I’m embarrassed to admit this, but what the heck. I’m pretty sure you’ve noticed if you’ve known me for any amount of time.
I am the worst at remembering names.
Well, maybe not the worst. Still, I have a fairly bad track record. A high percentage of the time I can’t remember names of people I’ve met only peripherally or offhand or in passing.
Forget about introducing me to more than one person at a party. Or saying hi on the first day at a new job. I’m telling you, there are people I’ve met at work several times, for several years. They know my name, and it’s well past the date when I can feign ignorance without seeming … well, ignorant.
But what should you do if all these tricks fail you, as they have for me? I rarely forget a face. But the names? Let’s just say mnemonic devices do not work for me when it comes to names, only when it comes to planets. (My Very Educated Mother Just Served Us Nine Pizzas … RIP, Pluto.)
Sometimes you just have to admit that you can’t remember names.
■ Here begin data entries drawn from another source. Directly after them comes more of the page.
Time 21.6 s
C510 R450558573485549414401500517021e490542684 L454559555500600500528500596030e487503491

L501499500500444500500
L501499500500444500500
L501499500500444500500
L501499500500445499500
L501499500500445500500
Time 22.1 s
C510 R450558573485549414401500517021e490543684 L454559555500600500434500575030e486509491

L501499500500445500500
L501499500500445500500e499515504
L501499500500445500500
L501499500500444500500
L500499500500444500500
In which case, I deploy one of these four methods.
4 Coping Skills When You Forget Someone’s Name
1. If in a group, rely on someone with a good memory. Take a quick aside and quietly ask for a name prompt. I happen to have a friend with a photographic memory, and while yes, I’m super jealous, I’m also grateful that I can rely on her elephant brain for help.
2. Smile and carry on the conversation without mentioning the other person’s name. You’d be surprised how rarely you actually need to know someone’s name in the course of a conversation. And, while you’re chatting, use your powers of deduction. If you’re lucky, someone else will walk in and say “Hi, Person!” At this time deploy your mnemonic device of choice and pray that this one sticks.
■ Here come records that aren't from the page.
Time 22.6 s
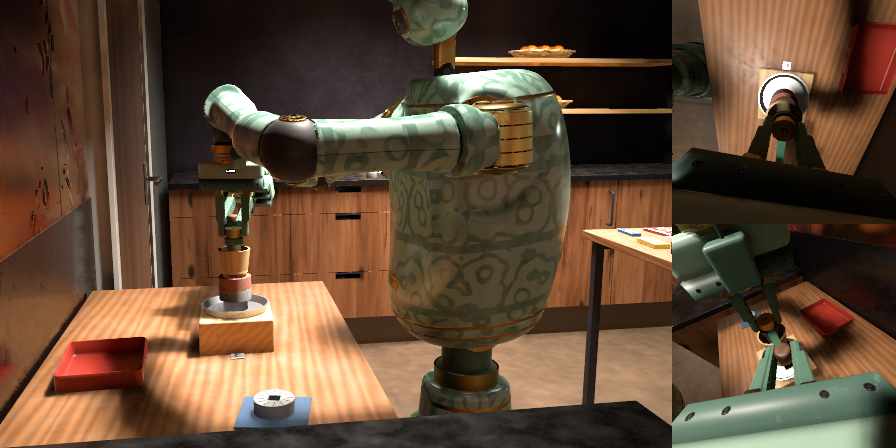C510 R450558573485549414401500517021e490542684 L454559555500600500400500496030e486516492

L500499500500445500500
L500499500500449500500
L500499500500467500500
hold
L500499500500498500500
3. Offer a handshake. If you keep seeing the same person in social settings, and you’ve both smiled back and forth but neither of you seems to know the other’s name, you can take the initiative to say, “Hi, I can’t remember if we ever formally met. My name is _______.” The other person will instinctively reciprocate.
4. You fess up. Just flat out tell the mystery person that you are terrible with names, and would they mind sparking your memory? It helps to be the teensiest bit apologetic, but try not to feel awkward about your bad memory. If you absolutely must justify yourself, say something vague, like “Forgive me; I’ve been working so hard my brain is fried.”
Where do you fall? Are you good with names or do you turn to a memory device for help? Do you have any tried-and-true methods for saving face when you forget a name? Please share in the comments!